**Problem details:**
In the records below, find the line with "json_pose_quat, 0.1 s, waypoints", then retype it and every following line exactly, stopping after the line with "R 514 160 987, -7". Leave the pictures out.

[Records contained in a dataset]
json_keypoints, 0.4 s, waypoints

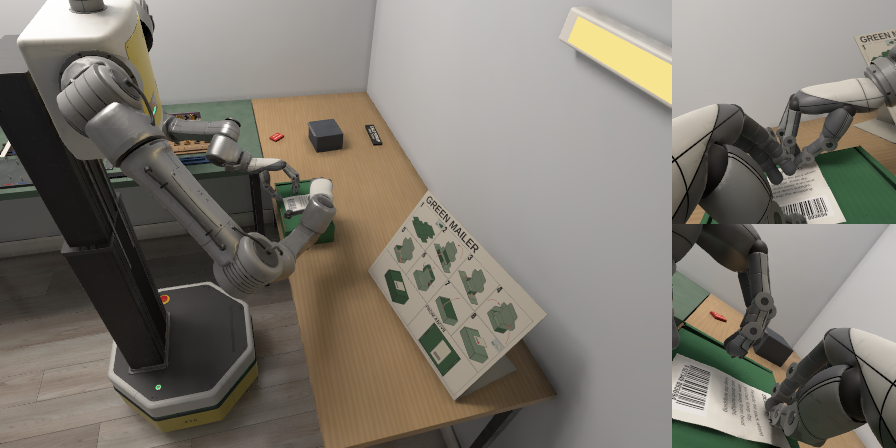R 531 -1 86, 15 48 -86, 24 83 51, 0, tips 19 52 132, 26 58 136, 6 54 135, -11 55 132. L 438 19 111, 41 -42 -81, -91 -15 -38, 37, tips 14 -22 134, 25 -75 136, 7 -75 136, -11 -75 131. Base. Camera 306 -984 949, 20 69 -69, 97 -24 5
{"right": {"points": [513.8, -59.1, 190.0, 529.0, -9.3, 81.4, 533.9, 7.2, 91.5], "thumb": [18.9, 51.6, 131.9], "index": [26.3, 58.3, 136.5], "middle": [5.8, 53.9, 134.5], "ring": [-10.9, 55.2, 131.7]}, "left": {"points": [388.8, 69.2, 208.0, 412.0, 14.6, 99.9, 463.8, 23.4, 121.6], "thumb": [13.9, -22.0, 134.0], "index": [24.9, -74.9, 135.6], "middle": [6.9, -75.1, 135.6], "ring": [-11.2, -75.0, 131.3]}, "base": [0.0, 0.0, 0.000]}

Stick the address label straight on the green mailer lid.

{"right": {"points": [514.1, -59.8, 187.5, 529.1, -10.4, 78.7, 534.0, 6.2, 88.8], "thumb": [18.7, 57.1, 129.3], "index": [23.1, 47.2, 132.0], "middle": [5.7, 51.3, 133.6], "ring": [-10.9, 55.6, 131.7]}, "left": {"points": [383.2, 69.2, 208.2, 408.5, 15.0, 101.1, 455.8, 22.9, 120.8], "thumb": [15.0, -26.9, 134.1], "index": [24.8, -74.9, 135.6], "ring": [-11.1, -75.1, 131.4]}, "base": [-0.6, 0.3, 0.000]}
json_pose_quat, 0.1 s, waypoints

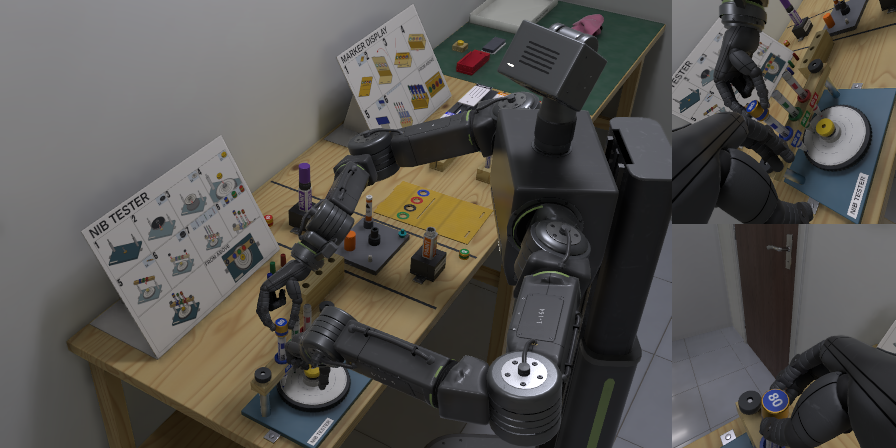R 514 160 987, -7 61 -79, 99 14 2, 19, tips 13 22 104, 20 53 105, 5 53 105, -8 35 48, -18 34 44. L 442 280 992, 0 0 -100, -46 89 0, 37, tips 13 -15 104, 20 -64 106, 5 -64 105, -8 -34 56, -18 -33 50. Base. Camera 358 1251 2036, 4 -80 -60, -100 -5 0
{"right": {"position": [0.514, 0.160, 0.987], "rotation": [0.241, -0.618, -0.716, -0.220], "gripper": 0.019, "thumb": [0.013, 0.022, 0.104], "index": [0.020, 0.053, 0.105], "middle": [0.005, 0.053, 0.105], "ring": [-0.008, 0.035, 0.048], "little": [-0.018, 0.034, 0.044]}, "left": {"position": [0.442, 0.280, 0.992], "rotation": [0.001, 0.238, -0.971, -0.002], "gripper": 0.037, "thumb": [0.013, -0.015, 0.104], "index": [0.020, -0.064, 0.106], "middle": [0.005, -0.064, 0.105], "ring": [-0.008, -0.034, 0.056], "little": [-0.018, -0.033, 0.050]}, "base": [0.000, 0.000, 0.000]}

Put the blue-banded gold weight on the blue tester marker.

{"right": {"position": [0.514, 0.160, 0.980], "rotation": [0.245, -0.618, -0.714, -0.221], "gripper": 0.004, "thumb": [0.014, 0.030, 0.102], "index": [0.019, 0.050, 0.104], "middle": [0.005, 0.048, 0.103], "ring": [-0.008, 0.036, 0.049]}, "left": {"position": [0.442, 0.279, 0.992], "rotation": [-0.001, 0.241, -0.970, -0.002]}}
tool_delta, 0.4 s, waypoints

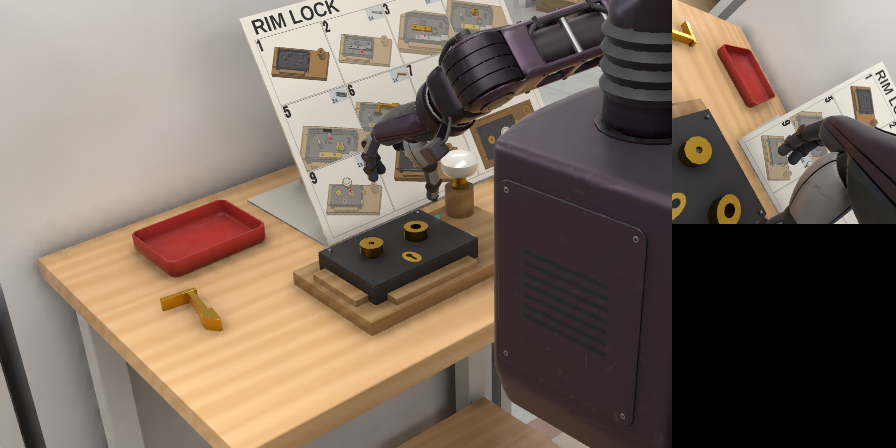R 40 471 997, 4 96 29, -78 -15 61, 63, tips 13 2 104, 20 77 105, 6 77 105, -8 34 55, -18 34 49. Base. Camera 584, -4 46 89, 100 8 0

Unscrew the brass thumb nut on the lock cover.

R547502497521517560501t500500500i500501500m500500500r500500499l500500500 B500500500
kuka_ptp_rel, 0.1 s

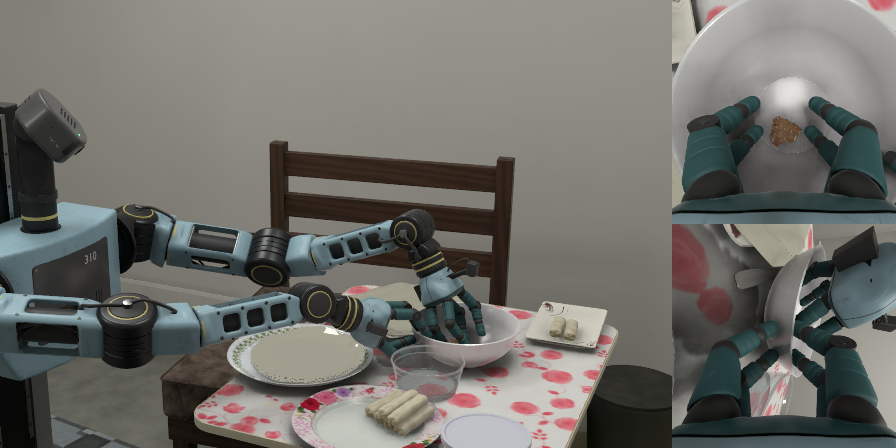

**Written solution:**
json_pose_quat, 0.1 s, waypoints

R 514 160 987, -7 61 -79, 99 14 2, 19, tips 13 22 104, 20 53 105, 5 53 105, -8 35 48, -18 34 44. L 442 280 992, 0 0 -100, -46 89 0, 37, tips 13 -15 104, 20 -64 106, 5 -64 105, -8 -34 56, -18 -33 50. Base. Camera 358 1251 2036, 4 -80 -60, -100 -5 0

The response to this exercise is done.